Despite having finite resources, your Boardroom has the same fiduciary responsibility to protect the sensitive information of its stakeholders. Approaching cyber security in an intelligent and cost-effective way is achievable.
ACTION ITEM:
The most prepared nonprofits move beyond acknowledgement to commitment. The task then becomes understanding the many risks related to cyber security and implement systems and procedures that make incremental improvements to your digital defense.
When resource capabilities are limited, consider a finding from the Australian Signals Directorate that suggests the following four strategies could have been used to thwart 85 percent of detected intrusions:
1. Prevent malicious software and unapproved programs from running by restricting the programs that can run on your system (“Whitelisting”)
2. Continually patch software applications such as Flash, web browsers, Microsoft Office, Java and PDF viewers
3. Ensure the operating systems are patched with current updates
4. Restrict administrative privileges (the ability to change settings or install software)
Myth #3 "Cyber security is a technical process for the IT department to handle"
In our work with nonprofits, it’s evident that one mental hurdle still needs to be cleared: the caricature of the modern hacker.
You are more likely to suffer a data or security breach following the actions of someone inside your organization, than a lone-wolf hacker on the outside.

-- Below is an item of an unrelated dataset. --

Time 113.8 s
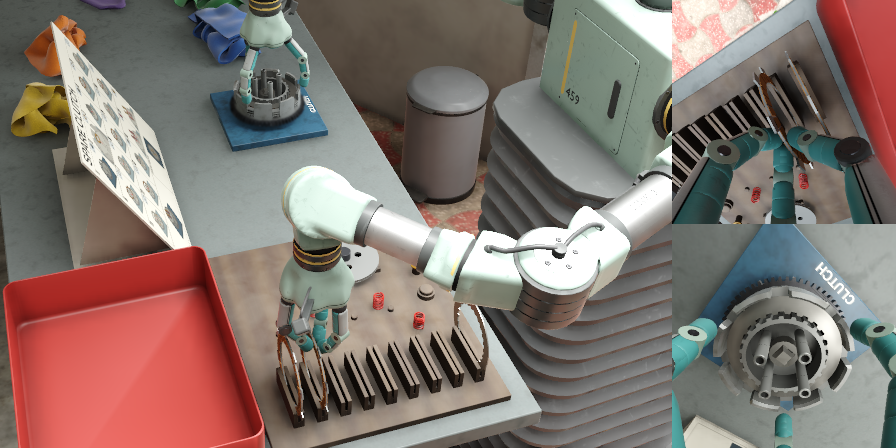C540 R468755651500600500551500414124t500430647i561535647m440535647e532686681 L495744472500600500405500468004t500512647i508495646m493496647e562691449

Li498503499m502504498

A 2015 HM Government Information Security Breaches Survey found that 81 percent of large organizations reported some staff involvement in the breaches they suffered.
If an employee misuses their access to restricted material, either to cause harm or simply through negligent behavior, the results could be extremely damaging. The strongest firewall in the world can’t prevent a data or security breach if it’s facing in the wrong direction.
Cyber security calls for more holistic, business-focused approach and strategic thinking beyond the IT department.
Why is this the case? Cyber security is not just a technical problem, or extreme risk. It’s also a people problem with technology integrations. The largest threat to secure information is in fact people.
ACTION ITEM
Invest in security training: Regular training for all staff members is an important first step. Helping your staff to recognize suspicious emails (phishing emails) as well as educating them on the proper safety controls can go a long way in the protection of sensitive data. Empowering your management team to champion correct data security is a doorway into a culture of greater cyber security awareness.
Have a password policy: On a practical level, if you have a member or employee portal that grants access private information on your network via a password, it’s important to control and monitor this gateway. Do you require two-factor authentication as an added layer of security? Do you have a minimum length for passwords?
Include cyber security in your budget: Open source software and platforms are popular amongst nonprofits because they can be accessed very cheaply. However, open source means the source code is viewable (and in some cases editable) to the public.
This can create vulnerabilities in the software and compromise your security. Many older operating systems, such as Windows XP, are no longer supported with security updates and therefore make data breaches more likely.
Consider a secure online payment processor: If you receive membership dues or run conferences which collect a fee, your payment processor needs to be secure from end to end.
Reasonable Diligence, Not Perfection
Fraud and cyber threats are ubiquitous. While anti-fraud controls can effectively reduce the likelihood and potential impact of fraud, the truth is that no entity is immune to this growing threat. Your role is to protect your organization as best you can. This begins by confronting any assumptions you may have about cyber security, and beginning the process of equipping your team members and organization for the future.